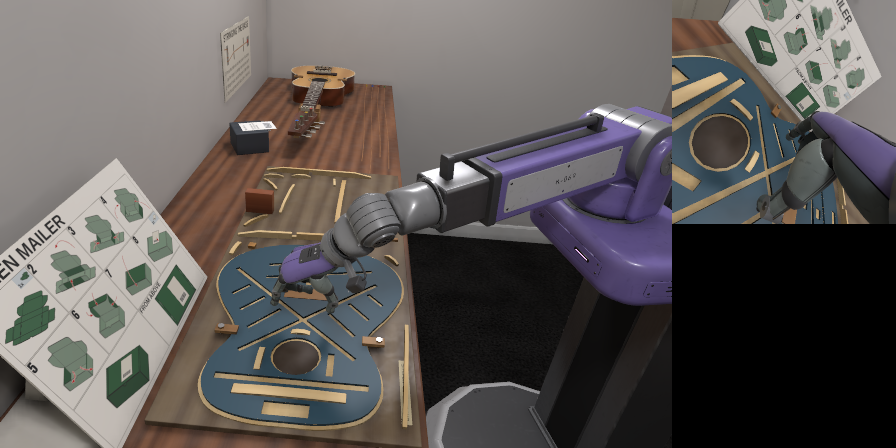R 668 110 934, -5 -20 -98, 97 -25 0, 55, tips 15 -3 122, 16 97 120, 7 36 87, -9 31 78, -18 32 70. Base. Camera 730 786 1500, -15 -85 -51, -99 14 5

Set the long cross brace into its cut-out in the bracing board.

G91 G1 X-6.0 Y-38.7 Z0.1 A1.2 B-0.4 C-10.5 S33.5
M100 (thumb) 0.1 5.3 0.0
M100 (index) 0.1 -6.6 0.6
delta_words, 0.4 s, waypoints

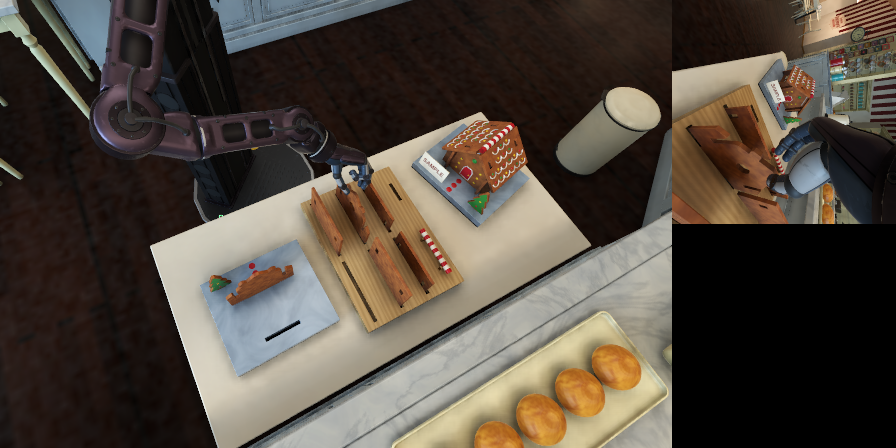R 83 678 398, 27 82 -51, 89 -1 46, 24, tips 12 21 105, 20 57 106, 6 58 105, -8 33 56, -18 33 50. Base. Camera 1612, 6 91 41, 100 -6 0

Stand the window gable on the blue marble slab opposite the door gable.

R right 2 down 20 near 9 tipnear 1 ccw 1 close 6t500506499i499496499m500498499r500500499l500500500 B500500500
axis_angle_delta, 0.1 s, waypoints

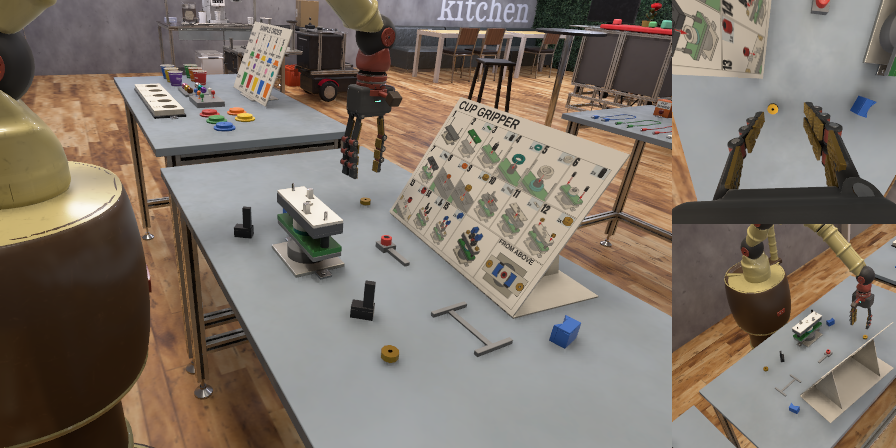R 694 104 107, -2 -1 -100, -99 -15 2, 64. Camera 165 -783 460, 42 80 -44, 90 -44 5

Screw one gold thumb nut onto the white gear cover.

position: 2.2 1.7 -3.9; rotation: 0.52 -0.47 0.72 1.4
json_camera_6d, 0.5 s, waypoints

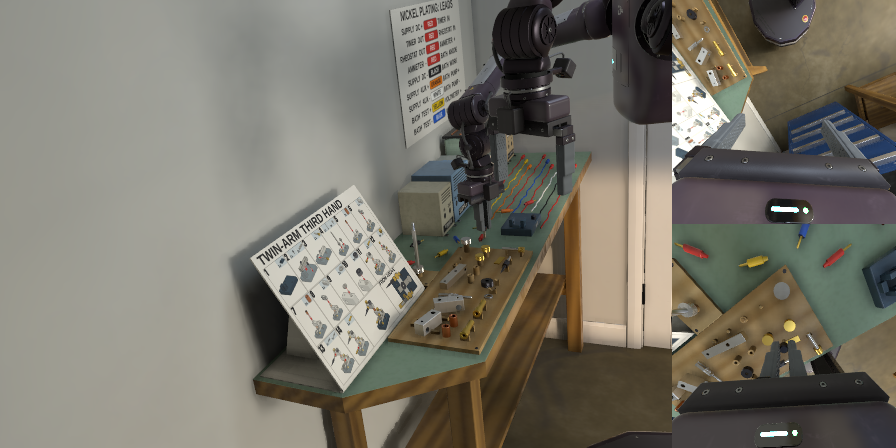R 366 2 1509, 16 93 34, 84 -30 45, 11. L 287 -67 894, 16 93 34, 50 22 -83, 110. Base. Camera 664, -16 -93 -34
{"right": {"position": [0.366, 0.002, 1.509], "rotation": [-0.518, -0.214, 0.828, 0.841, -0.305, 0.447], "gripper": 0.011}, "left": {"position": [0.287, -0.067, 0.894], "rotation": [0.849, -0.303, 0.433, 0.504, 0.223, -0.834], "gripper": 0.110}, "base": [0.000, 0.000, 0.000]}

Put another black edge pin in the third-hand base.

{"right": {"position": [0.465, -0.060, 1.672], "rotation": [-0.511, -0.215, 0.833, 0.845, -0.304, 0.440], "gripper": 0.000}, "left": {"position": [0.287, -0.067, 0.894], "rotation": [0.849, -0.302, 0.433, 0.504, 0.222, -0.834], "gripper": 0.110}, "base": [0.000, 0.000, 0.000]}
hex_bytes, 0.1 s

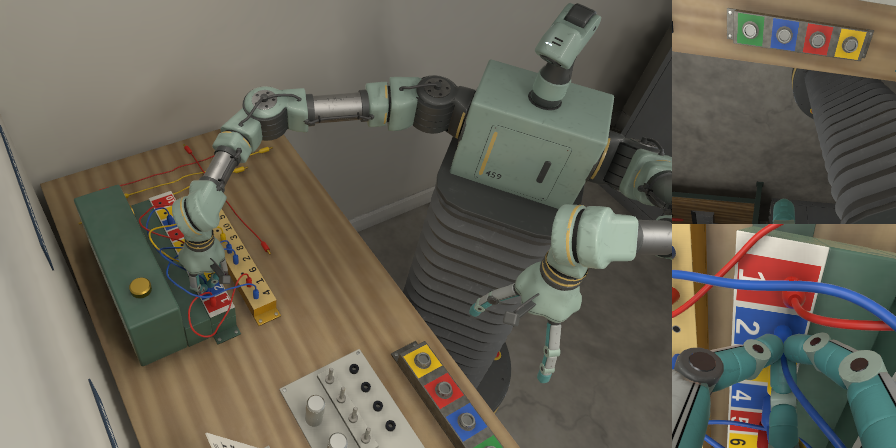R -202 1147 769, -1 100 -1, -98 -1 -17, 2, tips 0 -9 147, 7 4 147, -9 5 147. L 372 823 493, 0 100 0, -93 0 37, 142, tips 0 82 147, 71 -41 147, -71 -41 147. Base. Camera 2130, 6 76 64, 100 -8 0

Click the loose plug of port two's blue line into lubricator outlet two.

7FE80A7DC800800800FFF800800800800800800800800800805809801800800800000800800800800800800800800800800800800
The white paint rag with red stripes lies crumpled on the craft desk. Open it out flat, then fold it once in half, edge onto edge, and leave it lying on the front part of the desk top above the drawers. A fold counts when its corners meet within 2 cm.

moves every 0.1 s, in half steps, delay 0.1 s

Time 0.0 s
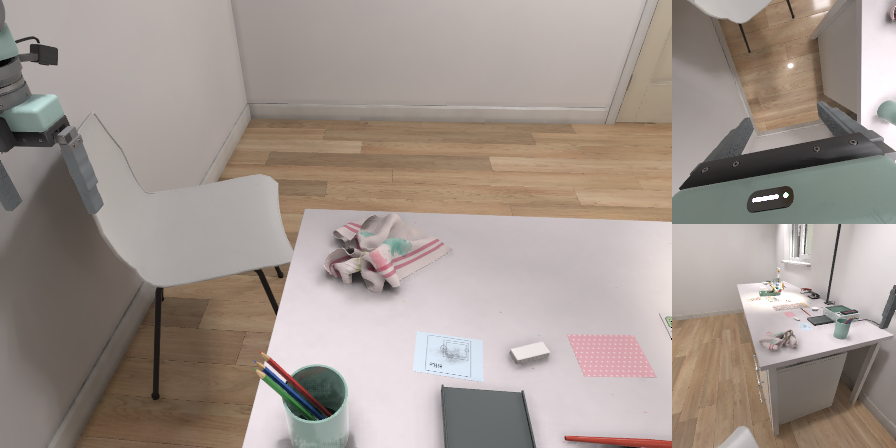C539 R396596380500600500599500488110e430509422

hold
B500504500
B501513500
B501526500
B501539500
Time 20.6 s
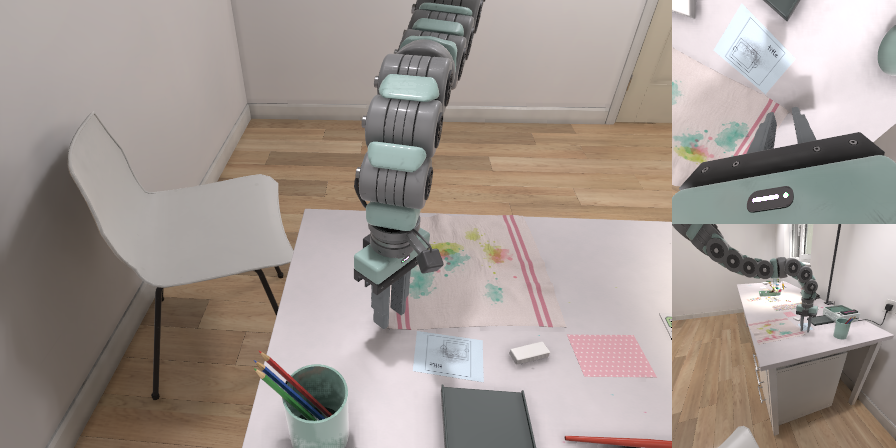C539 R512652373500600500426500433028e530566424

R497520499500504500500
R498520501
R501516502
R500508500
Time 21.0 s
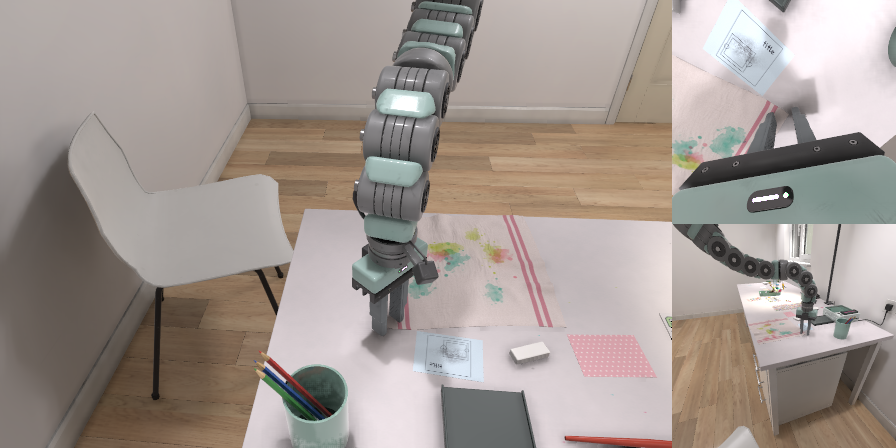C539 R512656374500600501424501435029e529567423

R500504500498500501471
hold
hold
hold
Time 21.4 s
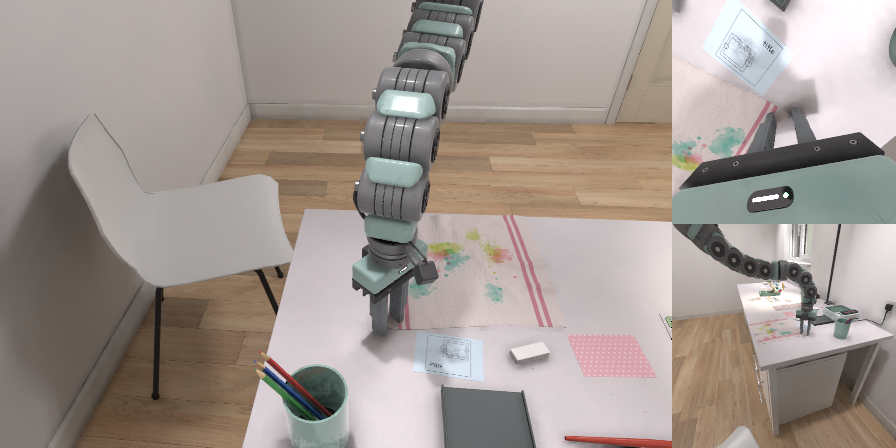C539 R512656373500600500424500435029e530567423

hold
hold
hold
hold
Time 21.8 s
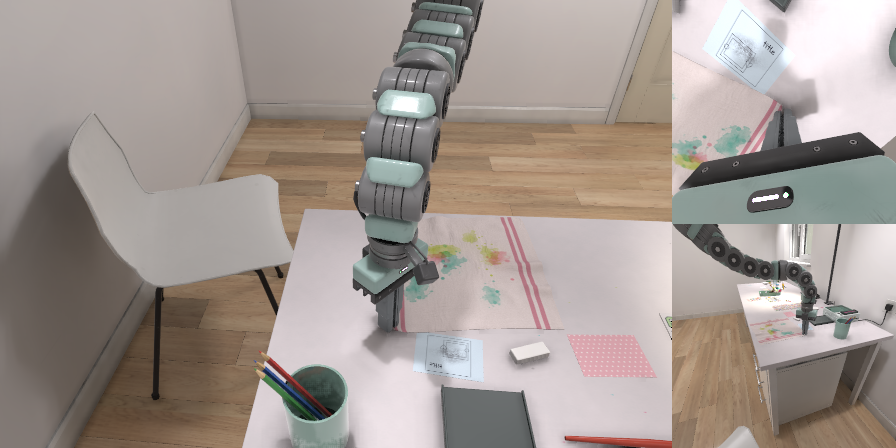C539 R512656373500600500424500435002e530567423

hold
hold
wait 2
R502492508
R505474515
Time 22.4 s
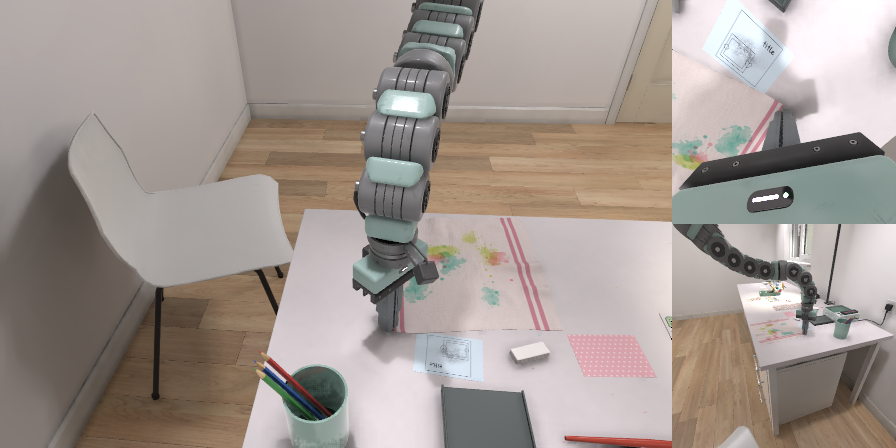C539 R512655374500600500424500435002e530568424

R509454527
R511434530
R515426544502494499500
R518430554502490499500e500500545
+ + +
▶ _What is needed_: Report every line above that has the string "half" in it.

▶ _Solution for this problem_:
The white paint rag with red stripes lies crumpled on the craft desk. Open it out flat, then fold it once in half, edge onto edge, and leave it lying on the front part of the desk top above the drawers. A fold counts when its corners meet within 2 cm.
moves every 0.1 s, in half steps, delay 0.1 s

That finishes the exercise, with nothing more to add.